Echo State Transformer: Attention Over Finite Memories

While Large Language Models and their underlying Transformer architecture are remarkably efficient, they do not reflect how our brain processes and learns a diversity of cognitive tasks such as language, nor how it leverages working memory. Furthermore, Transformers encounters a computational limitation: quadratic complexity growth with sequence length.

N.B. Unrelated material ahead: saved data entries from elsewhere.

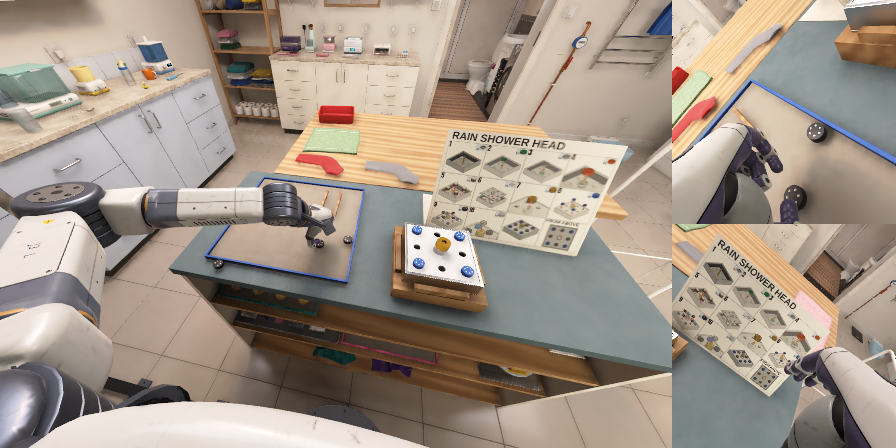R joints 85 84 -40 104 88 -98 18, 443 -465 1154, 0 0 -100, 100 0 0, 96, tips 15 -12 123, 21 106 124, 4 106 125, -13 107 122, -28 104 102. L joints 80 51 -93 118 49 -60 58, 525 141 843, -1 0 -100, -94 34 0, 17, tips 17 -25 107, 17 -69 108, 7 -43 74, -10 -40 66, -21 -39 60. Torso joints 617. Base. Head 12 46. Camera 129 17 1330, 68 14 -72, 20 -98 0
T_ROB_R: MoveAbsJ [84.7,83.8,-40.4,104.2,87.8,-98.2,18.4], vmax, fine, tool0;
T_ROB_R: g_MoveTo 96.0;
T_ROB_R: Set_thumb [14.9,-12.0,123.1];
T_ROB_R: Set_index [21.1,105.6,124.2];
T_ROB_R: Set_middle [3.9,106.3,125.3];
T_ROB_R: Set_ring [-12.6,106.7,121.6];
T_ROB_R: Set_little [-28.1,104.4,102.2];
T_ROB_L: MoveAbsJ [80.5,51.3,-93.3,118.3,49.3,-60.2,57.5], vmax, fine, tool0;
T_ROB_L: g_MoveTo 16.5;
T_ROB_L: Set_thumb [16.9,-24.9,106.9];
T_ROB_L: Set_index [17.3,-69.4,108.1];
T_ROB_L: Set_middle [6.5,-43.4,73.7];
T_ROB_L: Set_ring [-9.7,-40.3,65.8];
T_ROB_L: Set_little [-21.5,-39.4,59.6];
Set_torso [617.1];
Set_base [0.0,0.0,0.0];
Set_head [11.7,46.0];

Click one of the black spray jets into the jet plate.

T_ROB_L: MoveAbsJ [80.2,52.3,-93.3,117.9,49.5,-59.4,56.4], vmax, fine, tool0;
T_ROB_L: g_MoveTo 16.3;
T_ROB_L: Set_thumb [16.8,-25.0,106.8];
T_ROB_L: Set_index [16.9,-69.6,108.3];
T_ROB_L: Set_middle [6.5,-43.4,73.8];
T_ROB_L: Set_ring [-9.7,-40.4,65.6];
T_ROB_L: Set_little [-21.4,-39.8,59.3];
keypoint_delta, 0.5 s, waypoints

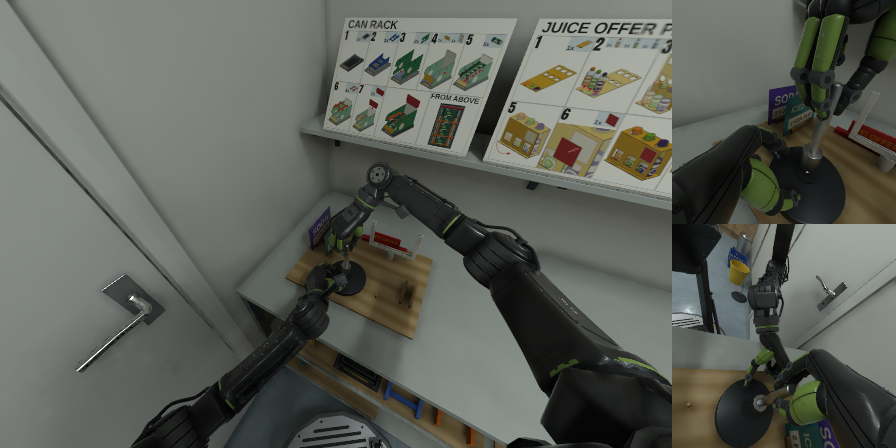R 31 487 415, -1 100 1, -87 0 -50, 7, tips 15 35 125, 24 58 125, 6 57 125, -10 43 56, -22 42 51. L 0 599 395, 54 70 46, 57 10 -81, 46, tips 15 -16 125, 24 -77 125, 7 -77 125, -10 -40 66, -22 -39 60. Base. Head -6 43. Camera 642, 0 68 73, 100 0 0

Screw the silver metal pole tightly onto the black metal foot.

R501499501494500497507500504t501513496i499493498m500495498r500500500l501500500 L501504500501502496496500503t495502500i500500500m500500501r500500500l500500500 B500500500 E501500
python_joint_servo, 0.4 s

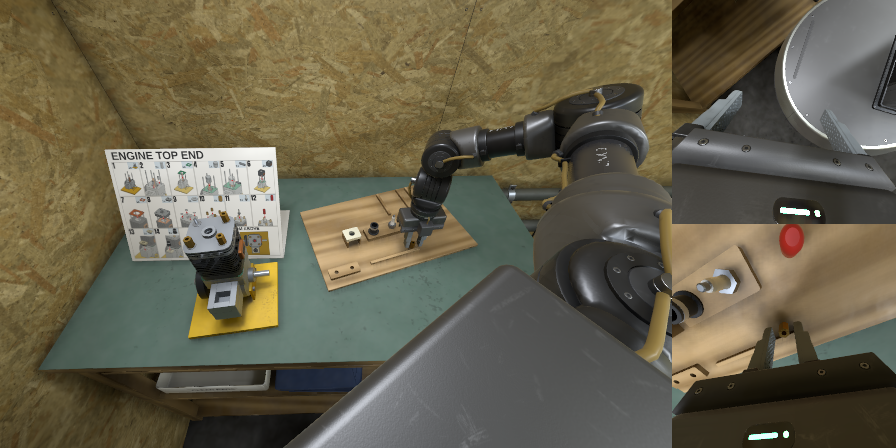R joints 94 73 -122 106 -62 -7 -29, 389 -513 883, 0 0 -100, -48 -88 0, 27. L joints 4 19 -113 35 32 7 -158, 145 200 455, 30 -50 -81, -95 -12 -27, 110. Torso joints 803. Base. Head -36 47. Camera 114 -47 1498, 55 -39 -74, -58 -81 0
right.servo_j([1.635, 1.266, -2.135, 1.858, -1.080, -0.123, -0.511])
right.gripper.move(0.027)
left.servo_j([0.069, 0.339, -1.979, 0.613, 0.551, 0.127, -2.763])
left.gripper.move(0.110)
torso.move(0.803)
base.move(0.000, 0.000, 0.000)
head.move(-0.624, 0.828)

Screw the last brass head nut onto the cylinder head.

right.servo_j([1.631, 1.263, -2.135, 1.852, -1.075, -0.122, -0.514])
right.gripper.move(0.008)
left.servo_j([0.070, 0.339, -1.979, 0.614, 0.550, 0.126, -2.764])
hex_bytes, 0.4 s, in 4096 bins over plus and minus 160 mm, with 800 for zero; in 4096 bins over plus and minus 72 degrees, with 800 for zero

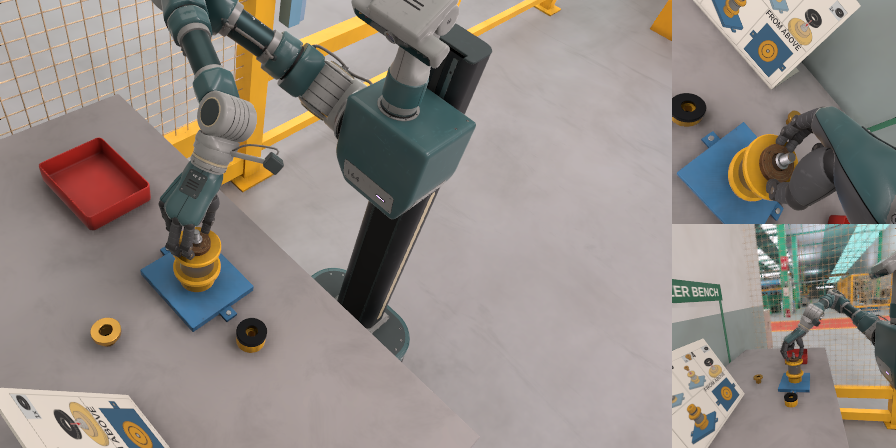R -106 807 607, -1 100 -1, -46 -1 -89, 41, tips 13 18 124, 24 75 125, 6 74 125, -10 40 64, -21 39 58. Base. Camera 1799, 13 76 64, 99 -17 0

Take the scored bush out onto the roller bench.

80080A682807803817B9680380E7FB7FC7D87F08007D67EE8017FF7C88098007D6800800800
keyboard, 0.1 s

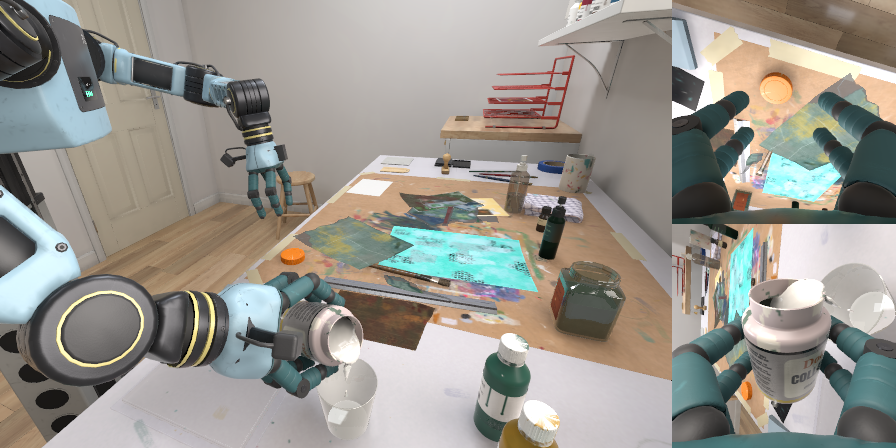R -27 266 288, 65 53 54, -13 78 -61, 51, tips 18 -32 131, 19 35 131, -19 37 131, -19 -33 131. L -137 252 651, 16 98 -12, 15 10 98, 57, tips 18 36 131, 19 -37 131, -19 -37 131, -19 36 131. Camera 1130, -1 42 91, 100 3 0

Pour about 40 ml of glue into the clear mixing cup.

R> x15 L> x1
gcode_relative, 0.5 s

Motivated by these limitations, we aim to design architectures that leverage efficient working memory dynamics to overcome standard computational barriers. We introduce Echo State Transformers (EST), a hybrid architecture that resolves this challenge while demonstrating state of the art performance in classification and detection tasks. EST integrates the Transformer attention mechanisms with nodes from Reservoir Computing to create a fixed-size memory system. Drawing inspiration from Echo State Networks, our approach leverages several reservoirs (random recurrent networks) in parallel as a lightweight and efficient working memory. These independent units possess distinct and learned internal dynamics with an adaptive leak rate, enabling them to dynamically adjust their own temporality. By applying attention on those fixed number of units instead of input tokens, EST achieves linear complexity for the whole sequence, effectively breaking the quadratic scaling problem of standard Transformers. We evaluate ESTs on a recent timeseries benchmark: the Time Series Library, which comprises 69 tasks across five categories. Results show that ESTs ranks first overall in two of five categories, outperforming strong state-of-the-art baselines on classification and anomaly detection tasks, while remaining competitive on short-term forecasting. These results demonstrate that by shifting the attention mechanism from the entire input sequence to a fixed set of evolving memory units, it is possible to maintains high sensitivity to temporal events while achieving constant computational complexity per step.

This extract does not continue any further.